陈裕之苦笑一声:“道师有所不知,我爱人去世前几日,便是她娘亲的五十大寿,这突如其来的变故令人是措手不及,若是在她府中设灵堂,只怕会冲煞了岳母大人,而我听闻不管是哪种冥婚,都要在男方家中举行,所以便与岳母大人商量一番,将她的尸体接到了我府中。”

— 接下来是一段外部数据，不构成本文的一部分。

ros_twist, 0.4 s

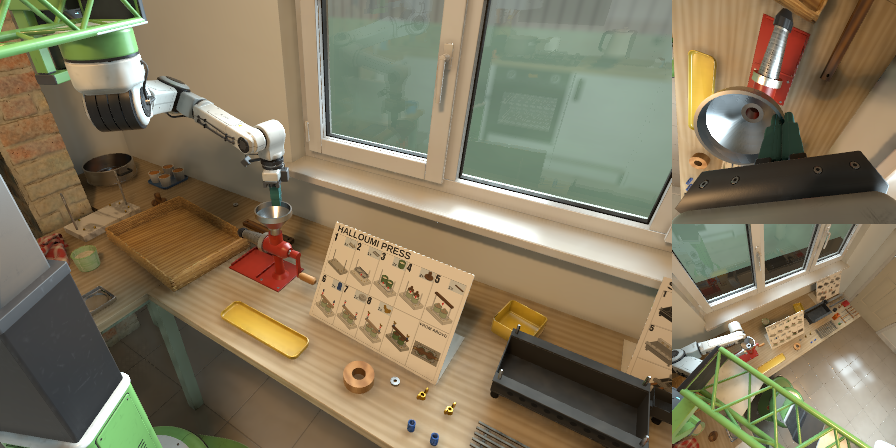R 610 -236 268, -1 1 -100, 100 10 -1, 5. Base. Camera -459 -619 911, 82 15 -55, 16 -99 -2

并且,陈裕之先前写下请信,派人快马加鞭送到安远观,为何选择安远观,而不是其他的道观,实在是因为,道观也有名声之说,而安远观,则是被一些世人所称赞的存在。
“原来如此。”枫璟安点了点头,在心中暗想这陈裕之倒也是个有心人。
进了后院,陈裕之将两人带进自己房间,床前正摆放着一张长形的棺材,被白布蒙盖着,略微有些凄惨的可怖。
陈裕之走过去一把将白布掀起,漆黑的棺材便出现在众人眼前。
白箫实在想象不到,这陈公子对棺材中的女子疼爱到了何种地步,竟然毫不畏惧,还与尸体同房居住。
枫璟安回头看了白箫一眼:“卦盘拿出来。”
“哦,好。”白箫连忙掏出随身携带的卦盘。
枫璟安转头看向一旁的陈裕之:“陈公子,请将你和死者的生辰八字告之我们,我们好为你们占卦。”
陈裕之不敢怠慢,连忙将自己和爱人的生辰八字一一告知。
白箫轻轻将卦盘放在一旁桌上,取出三枚铜钱紧扣于手中,闭眼全神贯注回忆两道生辰八字,合掌摇晃后将手中铜钱放入卦盘中。
如此投掷六次,卦成。
白箫在心中计算着,渐渐皱起眉。
见他此般模样,枫璟安心知不好,忙问:“怎么了,什么卦?”
“师兄,卦象有异。”白箫双眉紧皱:“下坤上艮,此乃剥卦,卦象中的中下卦。”
剥卦,象曰:鹊遇天晚宿林中,不知林内先有鹰,虽然同处心生恶,卦若逢之是非轻。
陈裕之听不懂他说的话,却隐隐有不太好的感觉,忙问:“道师,此卦,乃是何意啊?”
枫璟安神色沉重,缓缓说道:“五阴在下,一阳在上,阴盛而阳孤,高山附于地,此卦阴盛阳衰,兆头不是很好。”
陈裕之顿时心如刀割:“莫非……莫非我与夕情,连冥婚都不可么?”
“此卦还有一解。”枫璟安转眼看向白箫。
后者接话道:“喻小人得势,君子困顿。”
陈裕之依旧是百思不得其解:“可……可这与我和夕情,有何干系?莫非还有人想要害我们不成?”
枫璟安缓缓摇了摇头:“陈公子,可否一问,你夫人是因何而逝?”
“这……这……”此时陈裕之却忽然说话断断续续起来,眼神飘忽似有难言之隐。
白箫见状,忙道:“这时候你还顾忌什么,你不说出来,我们怎么帮你。”
陈裕之一听他这话,似乎被触及到了心中某根弦,一下又开始泪如雨下,哭诉着道:“两位道师有所不知,我原本与夕情乃是两情相悦,又门当户对,甚至到了谈婚论嫁的地步,可谁知……六天前,夕情突然遭奸人所强,不堪忍辱,自杀而去,徒留我一人在这世上,对着这副冰冷的尸体空悲切啊。”
嘶。
听闻那于夕情于家小姐的死因,枫璟安与白箫不禁在心中同情了一把。
世事无常,这陈公子也是悲剧中的一角。
“那请问,那奸人可否被绳之以法?”白箫轻蹙眉尖问他。
陈裕之抹去一把苦泪,点点头:“那奸人乃是于家府中一名新小厮,刚入府不久,看到夕情的美貌,便心生歹念。”
“……等一下。”枫璟安抬起手示意他停下来,转而疑问:“你说六天前遭奸人所强,那也就是说,于夕情已经死了六天?”
陈裕之点点头:“正是如此,道师可有何疑问?”
枫璟安瞥了眼那口漆黑如墨的棺材,心中思索了一阵,便道:“可否将棺材打开,让我们看一下尸体。”
“自然可以的。”陈裕之应了一句,走上前蹲在棺材旁边,手指轻轻抚过棺材盖,如同抚摸最亲密的爱人一般温柔。